Columna publicada en T13.cl, 29.09.2016

El debate sobre la descentralización de nuestro país es probablemente uno de los más importantes y decisivos que enfrentaremos durante los próximos años. Y lo es porque se trata de la organización del poder en el territorio en función de ciertos objetivos comunes. Es decir, es nada menos que un debate sobre la constitución del Estado cuyos efectos prácticos son muchísimo más relevantes e irreversibles que la inclusión de tal o cual derecho social en la Constitución Política.

El historiador Joaquín Fermandois ha tenido el acierto de advertir sobre este asunto y resaltar que la tradición política e institucional del país es unitaria, por lo que hacerle injertos federalistas de manera irreflexiva podría terminar generando ingobernabilidad e ineficacia administrativa. Eso, y también corrupción: los poderes locales mal diseñados pueden ser muchísimo más parciales y arbitrarios en su operación que los gobiernos nacionales, que están sometidos a un mayor escrutinio público y operan a partir de una lógica más anónima.

Por otro lado, todos sabemos que el peso de Santiago sobre las regiones es asfixiante y paralizante, y que sería un gran bien para el país el potenciar desarrollos locales que nos permitieran hacer un mejor uso del territorio y realizar de mejor manera su enorme potencial. Pero también es evidente que la infinita subdivisión de los poderes locales, además de facilitar el mal gobierno, terminaría haciendo a Santiago un poder todavía más irresistible y poderoso: dividir es la mejor forma de dominar.

Considerando todo esto, deberíamos tomarnos muchísimo más en serio el debate sobre la descentralización. La devolución de poderes no es un juego, y mucho menos lo es la organización administrativa de una República. Después de todo, fue justamente nuestra forma política la que nos alejó del desorden que cundió, y no ha dejado de cundir, en la mayoría de los países latinoamericanos que optaron por organizaciones más descentralizadas.
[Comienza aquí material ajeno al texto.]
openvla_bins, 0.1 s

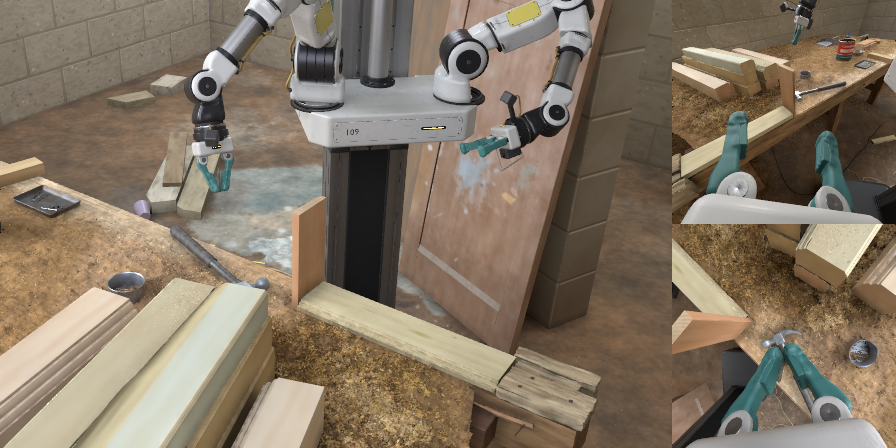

El problema es que en este tema, como en tantos otros, la Nueva Mayoría parece convencida de que las políticas mal diseñadas y peor implementadas tienen el valor de fijar la mirada pública sobre el asunto que (mal) tratan. Así, actúan como si la intención detrás de sus reformas justificara toda desprolijidad e improvisación en ellas. Esta lógica testimonial mezcada con progresismo también ha dado consuelo a la Presidenta en medio de su fracaso: ella imagina que, ya que su gobierno apuntó en “la dirección correcta”, la historia la absolverá. Así, además de crear nuevas regiones sin mucha justificación, este gobierno nos ofrece la elección local de intendentes (mezclada con la total devaluación política del cargo, que se vuelve casi simbólico) como una especie de gran medida “en la dirección correcta”.

Lo que la Presidenta y su gobierno parecen no tomar en cuenta es que la misma historia que los progresistas piensan que tiene un guión que los favorece, muestra que las cosas pueden salir mal, y que las buenas intenciones, lejos de impedir que ello ocurra, las más de las veces lo facilitan. Y es que, como decía Mark Twain, no es la ignorancia lo que nos mete en problemas, sino la convicción equivocada de saber algo.

Y lo cierto es que sobre descentralización todo el mundo cree saber mucho, pero al poco andar el asunto se ve atrapado en grandes ciénagas de ignorancia, falta de visión política y desorden argumentativo. Y es que no basta querer el bien del terruño y resentir los excesos de la capital para revertir nuestra situación.

¿Por dónde empezar? Hace más de 200 años un país formado por 13 colonias confederadas tuvo que reformar su Constitución para evitar el desorden generado por la debilidad del gobierno nacional respecto a los poderes locales. Este debate hizo nacer una de las obras políticas más importantes de la historia moderna: “El Federalista”. Este libro, formado por artículos cuyos autores son Alexander Hamilton, James Madison y John Jay, nos entrega las claves necesarias para pensar los grandes asuntos constitucionales que estaremos obligados a discutir durante muchos años más. Y digo las claves, porque más allá de que uno esté de acuerdo o no con las soluciones a las que los autores llegan, su principal aporte es enseñarnos a pensar la organización del poder y tomarnos en serio sus consecuencias.

Nunca está de más una buena lectura para entender un asunto importante, reflexionar al respecto con calma y tratar de formarse una opinión razonable. Qué distinta sería nuestra discusión pública -y nuestra realidad política- si siguiéramos esta receta.